In der Forschung werden Sprachmodelle daher zum Gegenstand von Debatten über die Rolle von Syntax und Semantik, von nichtsprachlichem und sprachlichem Wissen und über die Unterschiede zwischen Denken und Sprechen.

Eine zentrale Debatte ist, ob Sprachmodelle nur oberflächliche Statistiken lernen - also "stochastic parrots" sind - oder ob sie interne Repräsentationen der Prozesse lernen, die die Sequenzen erzeugen, die sie verarbeiten. Mit anderen Worten: Plappert ein Sprachmodell nur das nach, was es auswendig gelernt hat, oder hat es Modelle von Sprache gelernt, repräsentiert es intern etwa Regeln der Grammatik oder der Syntax von Programmiersprachen?

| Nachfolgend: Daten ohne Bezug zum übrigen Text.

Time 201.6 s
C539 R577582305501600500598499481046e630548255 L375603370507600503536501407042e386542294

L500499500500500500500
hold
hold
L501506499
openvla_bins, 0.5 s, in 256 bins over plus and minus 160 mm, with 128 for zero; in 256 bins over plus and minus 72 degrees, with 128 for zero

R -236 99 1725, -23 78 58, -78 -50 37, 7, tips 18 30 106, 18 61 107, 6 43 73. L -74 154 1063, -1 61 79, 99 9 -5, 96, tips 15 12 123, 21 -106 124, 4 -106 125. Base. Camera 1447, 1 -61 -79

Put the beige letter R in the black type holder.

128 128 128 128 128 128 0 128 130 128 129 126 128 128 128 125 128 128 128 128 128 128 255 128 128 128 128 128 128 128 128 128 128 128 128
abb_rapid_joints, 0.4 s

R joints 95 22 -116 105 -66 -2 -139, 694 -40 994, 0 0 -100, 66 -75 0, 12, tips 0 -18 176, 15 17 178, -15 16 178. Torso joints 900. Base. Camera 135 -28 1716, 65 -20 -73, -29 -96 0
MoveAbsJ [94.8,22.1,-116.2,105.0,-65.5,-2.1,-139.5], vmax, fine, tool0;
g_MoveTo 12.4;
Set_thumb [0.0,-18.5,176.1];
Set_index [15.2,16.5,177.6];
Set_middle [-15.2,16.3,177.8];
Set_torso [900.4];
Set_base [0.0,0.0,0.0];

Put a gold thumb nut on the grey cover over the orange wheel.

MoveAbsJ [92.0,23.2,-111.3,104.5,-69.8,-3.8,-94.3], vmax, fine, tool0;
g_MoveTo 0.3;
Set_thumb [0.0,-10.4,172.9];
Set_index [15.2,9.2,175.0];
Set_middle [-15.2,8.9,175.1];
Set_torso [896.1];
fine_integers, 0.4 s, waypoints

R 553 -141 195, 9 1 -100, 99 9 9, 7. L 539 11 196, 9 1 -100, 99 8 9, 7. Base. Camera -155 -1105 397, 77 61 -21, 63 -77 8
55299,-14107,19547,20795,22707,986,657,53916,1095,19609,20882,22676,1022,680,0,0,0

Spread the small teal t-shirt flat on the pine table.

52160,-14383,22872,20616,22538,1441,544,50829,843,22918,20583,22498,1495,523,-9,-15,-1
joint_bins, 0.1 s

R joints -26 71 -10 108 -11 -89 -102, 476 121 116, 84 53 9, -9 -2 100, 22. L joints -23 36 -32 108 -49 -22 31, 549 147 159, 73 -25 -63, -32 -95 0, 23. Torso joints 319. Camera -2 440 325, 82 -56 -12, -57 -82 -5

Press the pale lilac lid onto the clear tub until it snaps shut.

Von Vögeln, die Othello spielen

Eine neue Arbeit von Forschenden der Harvard University, des Massachusetts Institute of Technology und der Northeastern University liefert nun Argumente für die zweite Position.

Das Team trainierte ein GPT-Modell (Othello-GPT) mit Othello-Spielzügen, um neue Spielzüge vorherzusagen. Nach dem Training mit Spielzügen lag die Fehlerquote bei der Vorhersage von legalen Spielzügen bei 0,01 Prozent. Eine untrainierte Othello-GPT hat eine Fehlerquote von 93,29 Prozent. Anschließend untersuchten die Forschenden, ob sich im künstlichen neuronalen Netz interne Repräsentationen des Spiels finden lassen.

Empfehlung

Um zu verdeutlichen, nach welchen Kriterien einem System ein internes Modell und nicht nur eine oberflächliche Statistik zugeschrieben werden kann, liefern die Forschenden ein Gedankenexperiment:

Stellen Sie sich vor, Sie haben einen Freund, der gerne das Brettspiel Othello spielt und oft zu Ihnen nach Hause kommt, um zu spielen. Sie beide nehmen den Wettbewerb ernst und schweigen während des Spiels, bis auf einen Ausruf jedes Zuges, wenn Sie ihn machen, unter Verwendung der Standard-Othello-Notation. Stellen Sie sich nun vor, dass eine Krähe vor einem offenen Fenster hockt, außerhalb des Blickfelds des Othello-Bretts. Nach vielen Besuchen Ihres Freundes fängt die Krähe an, ihre eigenen Züge zu rufen - und zu Ihrer Überraschung sind diese Züge angesichts des aktuellen Bretts fast immer legal.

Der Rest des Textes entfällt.